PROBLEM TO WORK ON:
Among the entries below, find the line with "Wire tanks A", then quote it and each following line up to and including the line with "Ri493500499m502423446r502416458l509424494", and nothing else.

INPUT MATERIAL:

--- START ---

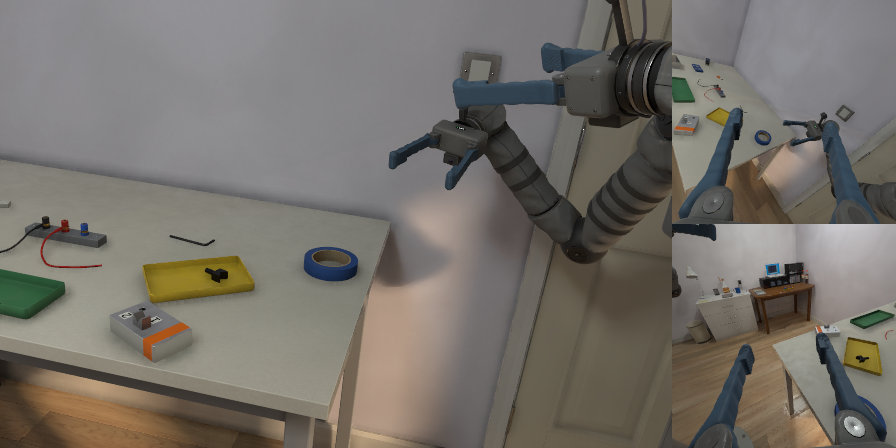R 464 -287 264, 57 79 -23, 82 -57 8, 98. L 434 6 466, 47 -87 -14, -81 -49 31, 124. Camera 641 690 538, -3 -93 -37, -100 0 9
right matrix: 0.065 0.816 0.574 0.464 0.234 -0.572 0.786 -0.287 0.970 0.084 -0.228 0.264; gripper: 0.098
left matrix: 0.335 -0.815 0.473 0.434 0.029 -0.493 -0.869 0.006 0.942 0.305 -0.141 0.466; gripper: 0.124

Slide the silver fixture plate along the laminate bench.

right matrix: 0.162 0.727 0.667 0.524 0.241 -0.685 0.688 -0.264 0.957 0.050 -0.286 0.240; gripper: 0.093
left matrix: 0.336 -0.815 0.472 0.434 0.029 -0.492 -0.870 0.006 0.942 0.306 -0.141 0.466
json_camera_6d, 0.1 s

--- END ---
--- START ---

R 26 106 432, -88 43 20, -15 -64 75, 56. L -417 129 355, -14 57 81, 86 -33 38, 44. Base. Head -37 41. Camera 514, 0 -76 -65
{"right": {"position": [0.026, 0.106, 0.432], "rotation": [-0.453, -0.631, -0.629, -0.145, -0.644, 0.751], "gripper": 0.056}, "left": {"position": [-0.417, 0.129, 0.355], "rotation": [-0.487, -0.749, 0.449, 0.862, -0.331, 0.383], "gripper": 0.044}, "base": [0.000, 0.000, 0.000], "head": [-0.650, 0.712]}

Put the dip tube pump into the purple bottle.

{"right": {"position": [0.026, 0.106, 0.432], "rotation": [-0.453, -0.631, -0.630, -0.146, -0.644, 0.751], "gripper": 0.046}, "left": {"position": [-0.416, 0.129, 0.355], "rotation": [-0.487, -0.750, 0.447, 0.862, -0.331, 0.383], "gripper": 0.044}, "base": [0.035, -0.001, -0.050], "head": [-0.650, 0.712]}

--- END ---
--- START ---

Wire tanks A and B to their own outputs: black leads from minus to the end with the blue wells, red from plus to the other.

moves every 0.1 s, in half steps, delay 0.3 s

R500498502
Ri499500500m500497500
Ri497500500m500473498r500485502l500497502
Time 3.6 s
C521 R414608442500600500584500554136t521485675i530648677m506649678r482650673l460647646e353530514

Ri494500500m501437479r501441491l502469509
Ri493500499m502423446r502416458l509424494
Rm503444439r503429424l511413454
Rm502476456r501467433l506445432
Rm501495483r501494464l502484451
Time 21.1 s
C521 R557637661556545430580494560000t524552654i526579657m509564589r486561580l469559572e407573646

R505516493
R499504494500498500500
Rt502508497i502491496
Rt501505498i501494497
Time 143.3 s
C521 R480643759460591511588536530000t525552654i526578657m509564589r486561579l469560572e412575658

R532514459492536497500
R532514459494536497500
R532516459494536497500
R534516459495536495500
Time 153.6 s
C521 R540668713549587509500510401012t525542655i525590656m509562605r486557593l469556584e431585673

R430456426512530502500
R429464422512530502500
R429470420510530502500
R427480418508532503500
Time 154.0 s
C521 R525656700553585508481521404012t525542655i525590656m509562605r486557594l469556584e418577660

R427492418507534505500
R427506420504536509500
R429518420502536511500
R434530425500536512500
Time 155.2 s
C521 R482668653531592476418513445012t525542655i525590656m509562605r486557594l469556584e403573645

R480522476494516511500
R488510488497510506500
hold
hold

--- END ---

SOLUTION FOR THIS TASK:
Wire tanks A and B to their own outputs: black leads from minus to the end with the blue wells, red from plus to the other.

moves every 0.1 s, in half steps, delay 0.3 s

R500498502
Ri499500500m500497500
Ri497500500m500473498r500485502l500497502
Time 3.6 s
C521 R414608442500600500584500554136t521485675i530648677m506649678r482650673l460647646e353530514

Ri494500500m501437479r501441491l502469509
Ri493500499m502423446r502416458l509424494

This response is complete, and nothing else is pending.